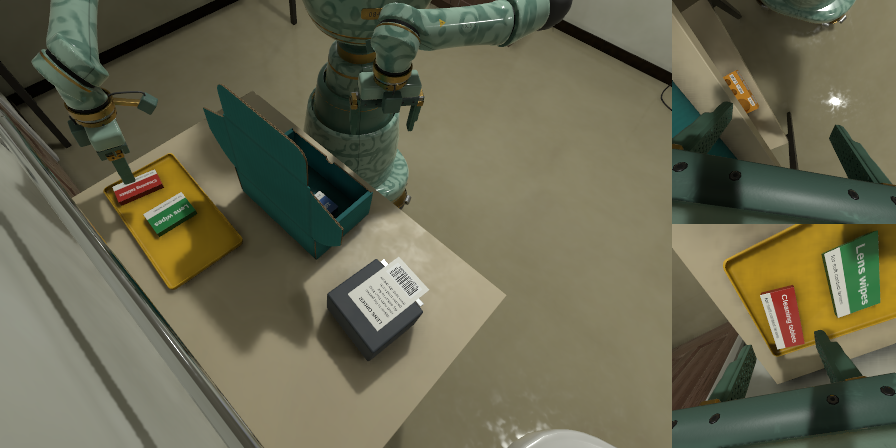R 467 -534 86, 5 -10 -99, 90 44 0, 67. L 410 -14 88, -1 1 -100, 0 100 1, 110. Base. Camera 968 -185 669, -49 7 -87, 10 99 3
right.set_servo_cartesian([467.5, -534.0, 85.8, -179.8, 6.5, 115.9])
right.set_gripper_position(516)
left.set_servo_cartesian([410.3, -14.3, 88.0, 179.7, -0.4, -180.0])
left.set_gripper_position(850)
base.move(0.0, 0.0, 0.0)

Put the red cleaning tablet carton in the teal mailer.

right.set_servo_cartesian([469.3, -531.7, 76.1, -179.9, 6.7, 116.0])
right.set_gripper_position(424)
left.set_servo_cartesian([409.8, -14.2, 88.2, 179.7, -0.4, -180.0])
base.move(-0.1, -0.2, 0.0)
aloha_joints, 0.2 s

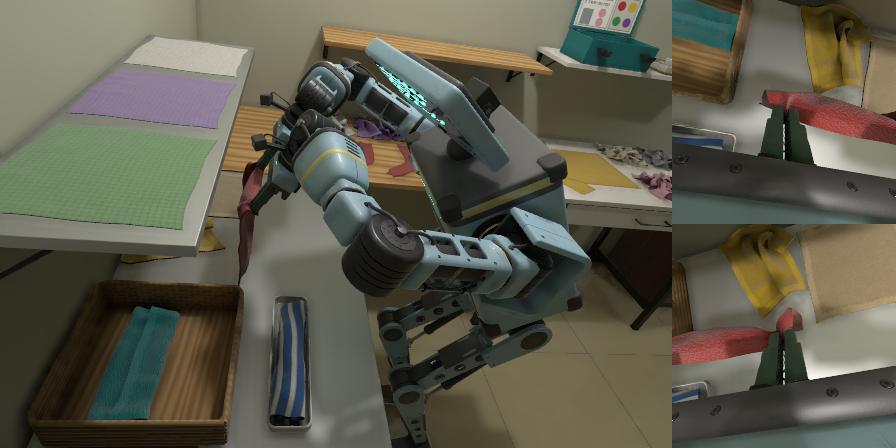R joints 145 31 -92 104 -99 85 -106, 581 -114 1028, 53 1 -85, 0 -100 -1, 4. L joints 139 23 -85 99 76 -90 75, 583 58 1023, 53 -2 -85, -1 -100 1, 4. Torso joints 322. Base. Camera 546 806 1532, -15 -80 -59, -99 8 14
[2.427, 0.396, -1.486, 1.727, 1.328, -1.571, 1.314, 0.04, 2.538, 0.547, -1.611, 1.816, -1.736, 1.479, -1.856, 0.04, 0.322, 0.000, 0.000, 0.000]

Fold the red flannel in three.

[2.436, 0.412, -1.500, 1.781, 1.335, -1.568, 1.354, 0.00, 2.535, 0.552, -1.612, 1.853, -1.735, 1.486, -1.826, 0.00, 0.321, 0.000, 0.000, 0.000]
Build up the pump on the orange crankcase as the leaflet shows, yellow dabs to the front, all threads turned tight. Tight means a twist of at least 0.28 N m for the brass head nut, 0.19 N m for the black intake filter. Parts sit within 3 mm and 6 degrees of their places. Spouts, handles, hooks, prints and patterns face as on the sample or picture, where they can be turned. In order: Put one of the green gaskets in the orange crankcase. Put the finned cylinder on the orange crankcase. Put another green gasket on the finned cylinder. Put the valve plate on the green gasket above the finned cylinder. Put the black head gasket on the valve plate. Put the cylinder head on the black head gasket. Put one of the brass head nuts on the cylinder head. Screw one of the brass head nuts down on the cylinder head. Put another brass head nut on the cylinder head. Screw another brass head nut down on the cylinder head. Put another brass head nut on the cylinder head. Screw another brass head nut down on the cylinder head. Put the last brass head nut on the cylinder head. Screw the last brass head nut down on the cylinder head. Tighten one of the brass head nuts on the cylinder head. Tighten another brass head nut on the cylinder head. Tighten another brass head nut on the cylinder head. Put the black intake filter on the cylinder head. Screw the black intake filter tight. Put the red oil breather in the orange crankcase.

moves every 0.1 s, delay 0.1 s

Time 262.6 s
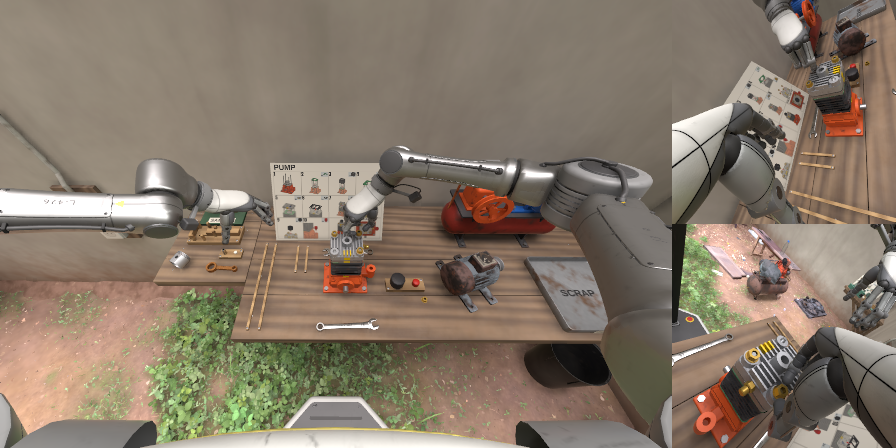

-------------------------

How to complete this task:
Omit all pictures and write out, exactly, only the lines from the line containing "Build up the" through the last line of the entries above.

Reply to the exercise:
Build up the pump on the orange crankcase as the leaflet shows, yellow dabs to the front, all threads turned tight. Tight means a twist of at least 0.28 N m for the brass head nut, 0.19 N m for the black intake filter. Parts sit within 3 mm and 6 degrees of their places. Spouts, handles, hooks, prints and patterns face as on the sample or picture, where they can be turned. In order: Put one of the green gaskets in the orange crankcase. Put the finned cylinder on the orange crankcase. Put another green gasket on the finned cylinder. Put the valve plate on the green gasket above the finned cylinder. Put the black head gasket on the valve plate. Put the cylinder head on the black head gasket. Put one of the brass head nuts on the cylinder head. Screw one of the brass head nuts down on the cylinder head. Put another brass head nut on the cylinder head. Screw another brass head nut down on the cylinder head. Put another brass head nut on the cylinder head. Screw another brass head nut down on the cylinder head. Put the last brass head nut on the cylinder head. Screw the last brass head nut down on the cylinder head. Tighten one of the brass head nuts on the cylinder head. Tighten another brass head nut on the cylinder head. Tighten another brass head nut on the cylinder head. Put the black intake filter on the cylinder head. Screw the black intake filter tight. Put the red oil breather in the orange crankcase.

moves every 0.1 s, delay 0.1 s

Time 262.6 s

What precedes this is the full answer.